Lavinya Dergisi
İNSANIN TAKLİDİBakıyorum dediğini görebilse insanoğlu, çok daha hızlı gelişebilirdi insanlık. Kendisini zeki insan olarak adlandırsa bile o zekayı anlamlandıramadı. İnsanlığa yardım için kullanılan doğanın, pabucu dama atıldı sıra gelince insanlığı anlamaya.
Göremedi insan; japon balıklarına verilmiş donuklukla bakan gözlerin arkasındaki boşluğu, bilemedi en güzelin en tehlikeli olduğunu, güzelliğinden etkileyerek yanına çeken zakkumun ölümcül olduğunu, ve anlam veremedi deniz kestanelerinin niye güzelim kabuklarını onca çirkin dikenle kapladıklarına. Arılar sayesinde altıgenin en güçlü şekil olduğunu bulan insan, anlayamadı arıların yardımlaşmasını. Kuşlarla aerodinamiği çözmesine rağmen, salağı oynadı, uçmak için alan tanınması gerektiğini görünce... Gelişebilirim diye düşündü ama insan; uçabilirim, kuş olabilirim. Düşünmedi özgür olabilirim diye, kısıtladı kendini, kendine gökyüzünde bir kafes yaptı.

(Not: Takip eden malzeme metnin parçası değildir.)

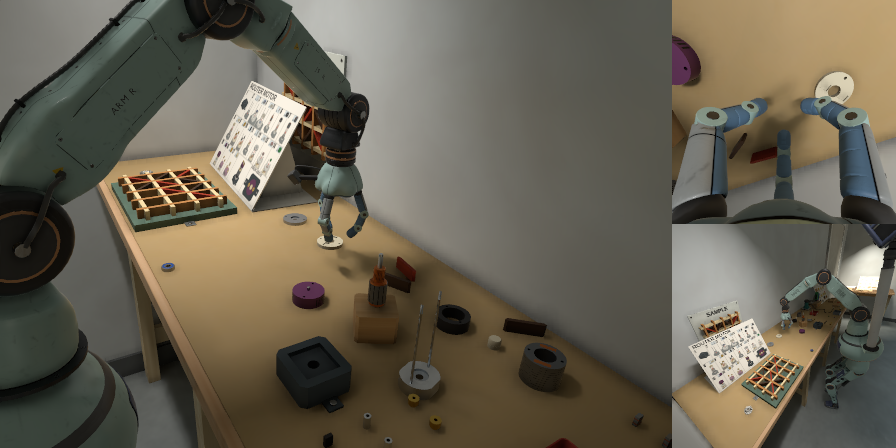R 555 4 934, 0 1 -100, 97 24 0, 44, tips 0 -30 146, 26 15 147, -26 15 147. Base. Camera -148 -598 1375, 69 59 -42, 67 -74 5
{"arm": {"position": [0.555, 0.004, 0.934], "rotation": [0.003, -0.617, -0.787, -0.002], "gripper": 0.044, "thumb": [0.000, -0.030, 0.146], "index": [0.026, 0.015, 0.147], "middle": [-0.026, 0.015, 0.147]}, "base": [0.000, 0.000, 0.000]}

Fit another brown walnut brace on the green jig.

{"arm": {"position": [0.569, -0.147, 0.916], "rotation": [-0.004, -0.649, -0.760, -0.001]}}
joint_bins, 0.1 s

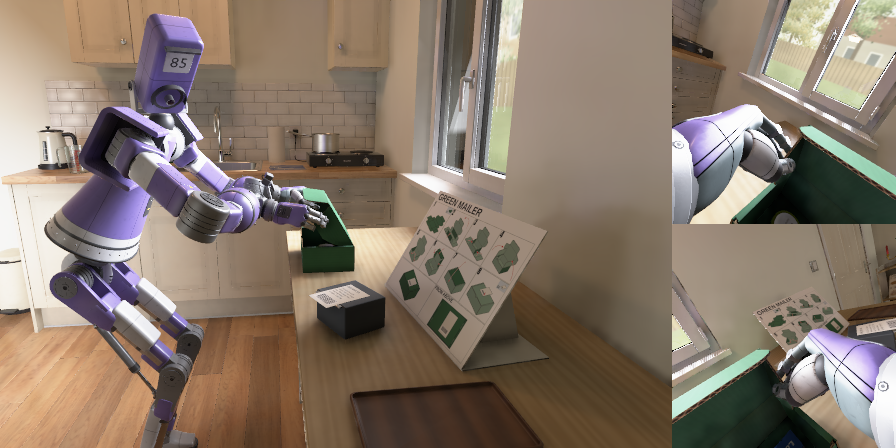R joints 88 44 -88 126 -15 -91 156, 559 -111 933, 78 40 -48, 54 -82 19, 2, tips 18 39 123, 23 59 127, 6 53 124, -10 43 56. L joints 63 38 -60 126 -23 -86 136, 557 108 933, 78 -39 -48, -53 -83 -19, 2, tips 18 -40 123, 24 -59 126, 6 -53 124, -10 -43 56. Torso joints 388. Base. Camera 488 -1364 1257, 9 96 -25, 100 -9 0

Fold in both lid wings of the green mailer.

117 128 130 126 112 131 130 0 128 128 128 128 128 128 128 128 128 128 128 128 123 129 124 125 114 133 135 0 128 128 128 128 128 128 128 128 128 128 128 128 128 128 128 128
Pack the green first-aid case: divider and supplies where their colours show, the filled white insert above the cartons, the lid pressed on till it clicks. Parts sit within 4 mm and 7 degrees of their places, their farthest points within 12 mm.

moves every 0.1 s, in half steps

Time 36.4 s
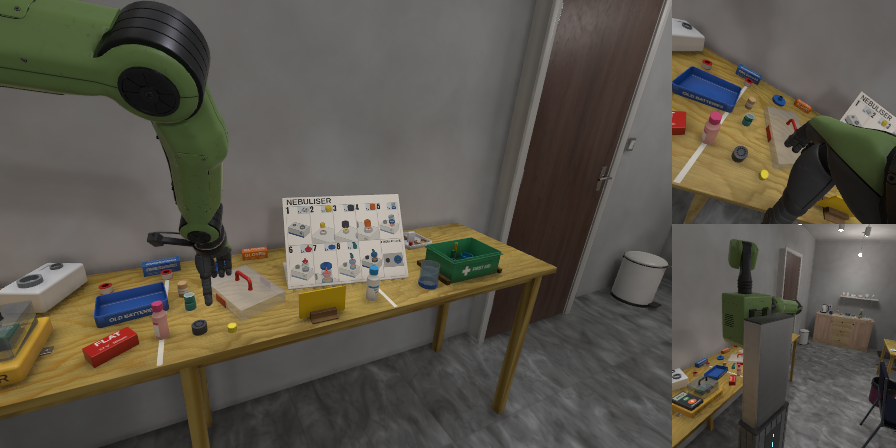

Zekasıyla ayrılır evet insan hayvandan, ama asıl ayıran onları taklit yeteneğidir. Balina uçmaya çalışmaz, kuş denizin derinliklerini keşfetmeye çalışmaz. İnsan uçmaya da çalışır, dalmaya da. Ne beklediğimizi bizimde tam bilmediğimiz bu hayatta doğanın ritmiyle kalbimizin ritmi ayrıldığı anda insan bu yaşamdan sadece bir taklitçi rolü kapabildi.